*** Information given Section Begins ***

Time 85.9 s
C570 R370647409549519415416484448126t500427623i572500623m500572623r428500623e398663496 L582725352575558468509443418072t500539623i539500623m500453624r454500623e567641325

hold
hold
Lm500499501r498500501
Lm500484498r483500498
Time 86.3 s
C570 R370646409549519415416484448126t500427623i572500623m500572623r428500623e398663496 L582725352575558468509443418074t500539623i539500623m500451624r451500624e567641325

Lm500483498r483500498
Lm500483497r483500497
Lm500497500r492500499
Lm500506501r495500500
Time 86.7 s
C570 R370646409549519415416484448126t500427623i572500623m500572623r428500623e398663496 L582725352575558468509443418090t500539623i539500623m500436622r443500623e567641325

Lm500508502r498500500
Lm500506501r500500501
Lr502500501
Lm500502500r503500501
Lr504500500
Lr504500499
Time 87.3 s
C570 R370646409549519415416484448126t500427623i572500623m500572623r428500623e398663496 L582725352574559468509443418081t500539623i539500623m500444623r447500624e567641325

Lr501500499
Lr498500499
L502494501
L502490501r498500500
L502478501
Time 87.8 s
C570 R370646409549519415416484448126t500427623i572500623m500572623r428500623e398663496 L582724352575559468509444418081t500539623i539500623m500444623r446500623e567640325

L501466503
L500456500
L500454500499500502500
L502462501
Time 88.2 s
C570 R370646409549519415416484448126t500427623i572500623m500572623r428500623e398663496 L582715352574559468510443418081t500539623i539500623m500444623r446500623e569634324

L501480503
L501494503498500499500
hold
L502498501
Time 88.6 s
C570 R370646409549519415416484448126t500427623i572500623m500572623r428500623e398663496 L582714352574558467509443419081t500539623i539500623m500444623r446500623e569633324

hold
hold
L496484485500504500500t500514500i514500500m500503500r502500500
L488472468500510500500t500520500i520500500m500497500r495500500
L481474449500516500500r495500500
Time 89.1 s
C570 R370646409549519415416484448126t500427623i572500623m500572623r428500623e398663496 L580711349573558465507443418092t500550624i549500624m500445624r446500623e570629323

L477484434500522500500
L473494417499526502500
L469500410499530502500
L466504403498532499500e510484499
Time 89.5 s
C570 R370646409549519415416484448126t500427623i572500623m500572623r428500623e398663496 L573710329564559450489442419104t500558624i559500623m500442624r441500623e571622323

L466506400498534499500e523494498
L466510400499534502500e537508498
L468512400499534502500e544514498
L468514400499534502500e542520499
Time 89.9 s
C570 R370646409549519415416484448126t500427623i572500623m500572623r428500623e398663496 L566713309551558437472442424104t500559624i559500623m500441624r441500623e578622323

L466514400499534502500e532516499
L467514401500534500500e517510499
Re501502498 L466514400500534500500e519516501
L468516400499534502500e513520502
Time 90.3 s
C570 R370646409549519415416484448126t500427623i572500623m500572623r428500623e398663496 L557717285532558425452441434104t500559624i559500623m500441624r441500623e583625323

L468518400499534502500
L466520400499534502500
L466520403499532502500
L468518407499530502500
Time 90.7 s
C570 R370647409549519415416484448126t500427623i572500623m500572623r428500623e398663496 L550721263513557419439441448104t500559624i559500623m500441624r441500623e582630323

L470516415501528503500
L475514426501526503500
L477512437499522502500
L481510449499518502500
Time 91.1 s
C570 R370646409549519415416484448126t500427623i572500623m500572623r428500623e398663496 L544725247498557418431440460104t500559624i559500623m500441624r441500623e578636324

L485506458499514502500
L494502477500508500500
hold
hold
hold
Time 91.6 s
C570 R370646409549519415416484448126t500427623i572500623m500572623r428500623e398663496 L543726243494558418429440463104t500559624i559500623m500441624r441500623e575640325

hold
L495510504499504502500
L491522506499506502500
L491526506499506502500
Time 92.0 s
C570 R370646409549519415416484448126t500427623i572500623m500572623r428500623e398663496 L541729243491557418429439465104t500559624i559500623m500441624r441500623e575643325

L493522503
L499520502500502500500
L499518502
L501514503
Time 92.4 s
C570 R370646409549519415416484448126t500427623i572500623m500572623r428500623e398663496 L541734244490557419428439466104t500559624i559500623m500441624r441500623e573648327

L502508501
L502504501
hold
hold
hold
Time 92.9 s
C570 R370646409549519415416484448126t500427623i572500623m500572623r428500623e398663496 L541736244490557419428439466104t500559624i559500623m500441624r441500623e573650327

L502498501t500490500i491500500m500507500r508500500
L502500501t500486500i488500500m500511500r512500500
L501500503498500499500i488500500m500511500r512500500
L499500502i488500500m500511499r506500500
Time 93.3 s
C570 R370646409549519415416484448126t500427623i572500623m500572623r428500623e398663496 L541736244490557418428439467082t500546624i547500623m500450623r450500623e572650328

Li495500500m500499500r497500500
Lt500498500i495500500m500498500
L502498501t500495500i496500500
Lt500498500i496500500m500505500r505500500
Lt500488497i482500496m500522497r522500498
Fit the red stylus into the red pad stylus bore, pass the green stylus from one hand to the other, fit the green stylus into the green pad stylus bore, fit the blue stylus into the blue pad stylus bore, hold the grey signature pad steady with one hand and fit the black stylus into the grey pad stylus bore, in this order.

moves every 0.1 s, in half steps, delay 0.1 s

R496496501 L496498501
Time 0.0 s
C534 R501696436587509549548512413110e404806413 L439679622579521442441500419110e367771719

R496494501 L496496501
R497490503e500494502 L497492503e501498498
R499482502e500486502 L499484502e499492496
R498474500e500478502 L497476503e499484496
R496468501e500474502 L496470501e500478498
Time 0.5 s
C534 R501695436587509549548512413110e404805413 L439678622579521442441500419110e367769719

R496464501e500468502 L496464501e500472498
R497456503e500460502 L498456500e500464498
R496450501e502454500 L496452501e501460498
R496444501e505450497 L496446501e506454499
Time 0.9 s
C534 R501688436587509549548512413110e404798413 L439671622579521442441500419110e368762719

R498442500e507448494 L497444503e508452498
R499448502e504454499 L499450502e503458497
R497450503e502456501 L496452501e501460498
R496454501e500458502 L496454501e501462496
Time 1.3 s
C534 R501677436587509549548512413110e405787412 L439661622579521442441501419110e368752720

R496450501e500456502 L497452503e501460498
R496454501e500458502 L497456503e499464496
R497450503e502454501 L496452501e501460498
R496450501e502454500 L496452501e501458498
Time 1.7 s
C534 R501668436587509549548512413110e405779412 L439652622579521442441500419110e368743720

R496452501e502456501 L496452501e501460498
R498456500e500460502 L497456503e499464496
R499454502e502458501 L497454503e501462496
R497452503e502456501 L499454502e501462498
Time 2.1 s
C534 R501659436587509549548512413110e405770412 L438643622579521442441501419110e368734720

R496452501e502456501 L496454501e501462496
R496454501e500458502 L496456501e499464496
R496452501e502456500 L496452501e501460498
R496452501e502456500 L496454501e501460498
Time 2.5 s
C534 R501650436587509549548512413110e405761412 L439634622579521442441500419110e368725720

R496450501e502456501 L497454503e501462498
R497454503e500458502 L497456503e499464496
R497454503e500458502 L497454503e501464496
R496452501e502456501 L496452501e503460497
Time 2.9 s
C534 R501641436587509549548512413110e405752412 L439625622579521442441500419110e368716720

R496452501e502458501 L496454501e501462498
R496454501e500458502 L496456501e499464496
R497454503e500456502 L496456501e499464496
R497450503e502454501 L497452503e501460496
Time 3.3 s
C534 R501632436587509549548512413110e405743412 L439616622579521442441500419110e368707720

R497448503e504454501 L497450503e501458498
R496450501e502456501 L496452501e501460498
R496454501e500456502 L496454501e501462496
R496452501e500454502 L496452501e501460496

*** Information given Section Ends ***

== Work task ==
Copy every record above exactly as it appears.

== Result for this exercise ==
Time 85.9 s
C570 R370647409549519415416484448126t500427623i572500623m500572623r428500623e398663496 L582725352575558468509443418072t500539623i539500623m500453624r454500623e567641325

hold
hold
Lm500499501r498500501
Lm500484498r483500498
Time 86.3 s
C570 R370646409549519415416484448126t500427623i572500623m500572623r428500623e398663496 L582725352575558468509443418074t500539623i539500623m500451624r451500624e567641325

Lm500483498r483500498
Lm500483497r483500497
Lm500497500r492500499
Lm500506501r495500500
Time 86.7 s
C570 R370646409549519415416484448126t500427623i572500623m500572623r428500623e398663496 L582725352575558468509443418090t500539623i539500623m500436622r443500623e567641325

Lm500508502r498500500
Lm500506501r500500501
Lr502500501
Lm500502500r503500501
Lr504500500
Lr504500499
Time 87.3 s
C570 R370646409549519415416484448126t500427623i572500623m500572623r428500623e398663496 L582725352574559468509443418081t500539623i539500623m500444623r447500624e567641325

Lr501500499
Lr498500499
L502494501
L502490501r498500500
L502478501
Time 87.8 s
C570 R370646409549519415416484448126t500427623i572500623m500572623r428500623e398663496 L582724352575559468509444418081t500539623i539500623m500444623r446500623e567640325

L501466503
L500456500
L500454500499500502500
L502462501
Time 88.2 s
C570 R370646409549519415416484448126t500427623i572500623m500572623r428500623e398663496 L582715352574559468510443418081t500539623i539500623m500444623r446500623e569634324

L501480503
L501494503498500499500
hold
L502498501
Time 88.6 s
C570 R370646409549519415416484448126t500427623i572500623m500572623r428500623e398663496 L582714352574558467509443419081t500539623i539500623m500444623r446500623e569633324

hold
hold
L496484485500504500500t500514500i514500500m500503500r502500500
L488472468500510500500t500520500i520500500m500497500r495500500
L481474449500516500500r495500500
Time 89.1 s
C570 R370646409549519415416484448126t500427623i572500623m500572623r428500623e398663496 L580711349573558465507443418092t500550624i549500624m500445624r446500623e570629323

L477484434500522500500
L473494417499526502500
L469500410499530502500
L466504403498532499500e510484499
Time 89.5 s
C570 R370646409549519415416484448126t500427623i572500623m500572623r428500623e398663496 L573710329564559450489442419104t500558624i559500623m500442624r441500623e571622323

L466506400498534499500e523494498
L466510400499534502500e537508498
L468512400499534502500e544514498
L468514400499534502500e542520499
Time 89.9 s
C570 R370646409549519415416484448126t500427623i572500623m500572623r428500623e398663496 L566713309551558437472442424104t500559624i559500623m500441624r441500623e578622323

L466514400499534502500e532516499
L467514401500534500500e517510499
Re501502498 L466514400500534500500e519516501
L468516400499534502500e513520502
Time 90.3 s
C570 R370646409549519415416484448126t500427623i572500623m500572623r428500623e398663496 L557717285532558425452441434104t500559624i559500623m500441624r441500623e583625323

L468518400499534502500
L466520400499534502500
L466520403499532502500
L468518407499530502500
Time 90.7 s
C570 R370647409549519415416484448126t500427623i572500623m500572623r428500623e398663496 L550721263513557419439441448104t500559624i559500623m500441624r441500623e582630323

L470516415501528503500
L475514426501526503500
L477512437499522502500
L481510449499518502500
Time 91.1 s
C570 R370646409549519415416484448126t500427623i572500623m500572623r428500623e398663496 L544725247498557418431440460104t500559624i559500623m500441624r441500623e578636324

L485506458499514502500
L494502477500508500500
hold
hold
hold
Time 91.6 s
C570 R370646409549519415416484448126t500427623i572500623m500572623r428500623e398663496 L543726243494558418429440463104t500559624i559500623m500441624r441500623e575640325

hold
L495510504499504502500
L491522506499506502500
L491526506499506502500
Time 92.0 s
C570 R370646409549519415416484448126t500427623i572500623m500572623r428500623e398663496 L541729243491557418429439465104t500559624i559500623m500441624r441500623e575643325

L493522503
L499520502500502500500
L499518502
L501514503
Time 92.4 s
C570 R370646409549519415416484448126t500427623i572500623m500572623r428500623e398663496 L541734244490557419428439466104t500559624i559500623m500441624r441500623e573648327

L502508501
L502504501
hold
hold
hold
Time 92.9 s
C570 R370646409549519415416484448126t500427623i572500623m500572623r428500623e398663496 L541736244490557419428439466104t500559624i559500623m500441624r441500623e573650327

L502498501t500490500i491500500m500507500r508500500
L502500501t500486500i488500500m500511500r512500500
L501500503498500499500i488500500m500511500r512500500
L499500502i488500500m500511499r506500500
Time 93.3 s
C570 R370646409549519415416484448126t500427623i572500623m500572623r428500623e398663496 L541736244490557418428439467082t500546624i547500623m500450623r450500623e572650328

Li495500500m500499500r497500500
Lt500498500i495500500m500498500
L502498501t500495500i496500500
Lt500498500i496500500m500505500r505500500
Lt500488497i482500496m500522497r522500498
Fit the red stylus into the red pad stylus bore, pass the green stylus from one hand to the other, fit the green stylus into the green pad stylus bore, fit the blue stylus into the blue pad stylus bore, hold the grey signature pad steady with one hand and fit the black stylus into the grey pad stylus bore, in this order.

moves every 0.1 s, in half steps, delay 0.1 s

R496496501 L496498501
Time 0.0 s
C534 R501696436587509549548512413110e404806413 L439679622579521442441500419110e367771719

R496494501 L496496501
R497490503e500494502 L497492503e501498498
R499482502e500486502 L499484502e499492496
R498474500e500478502 L497476503e499484496
R496468501e500474502 L496470501e500478498
Time 0.5 s
C534 R501695436587509549548512413110e404805413 L439678622579521442441500419110e367769719

R496464501e500468502 L496464501e500472498
R497456503e500460502 L498456500e500464498
R496450501e502454500 L496452501e501460498
R496444501e505450497 L496446501e506454499
Time 0.9 s
C534 R501688436587509549548512413110e404798413 L439671622579521442441500419110e368762719

R498442500e507448494 L497444503e508452498
R499448502e504454499 L499450502e503458497
R497450503e502456501 L496452501e501460498
R496454501e500458502 L496454501e501462496
Time 1.3 s
C534 R501677436587509549548512413110e405787412 L439661622579521442441501419110e368752720

R496450501e500456502 L497452503e501460498
R496454501e500458502 L497456503e499464496
R497450503e502454501 L496452501e501460498
R496450501e502454500 L496452501e501458498
Time 1.7 s
C534 R501668436587509549548512413110e405779412 L439652622579521442441500419110e368743720

R496452501e502456501 L496452501e501460498
R498456500e500460502 L497456503e499464496
R499454502e502458501 L497454503e501462496
R497452503e502456501 L499454502e501462498
Time 2.1 s
C534 R501659436587509549548512413110e405770412 L438643622579521442441501419110e368734720

R496452501e502456501 L496454501e501462496
R496454501e500458502 L496456501e499464496
R496452501e502456500 L496452501e501460498
R496452501e502456500 L496454501e501460498
Time 2.5 s
C534 R501650436587509549548512413110e405761412 L439634622579521442441500419110e368725720

R496450501e502456501 L497454503e501462498
R497454503e500458502 L497456503e499464496
R497454503e500458502 L497454503e501464496
R496452501e502456501 L496452501e503460497
Time 2.9 s
C534 R501641436587509549548512413110e405752412 L439625622579521442441500419110e368716720

R496452501e502458501 L496454501e501462498
R496454501e500458502 L496456501e499464496
R497454503e500456502 L496456501e499464496
R497450503e502454501 L497452503e501460496
Time 3.3 s
C534 R501632436587509549548512413110e405743412 L439616622579521442441500419110e368707720

R497448503e504454501 L497450503e501458498
R496450501e502456501 L496452501e501460498
R496454501e500456502 L496454501e501462496
R496452501e500454502 L496452501e501460496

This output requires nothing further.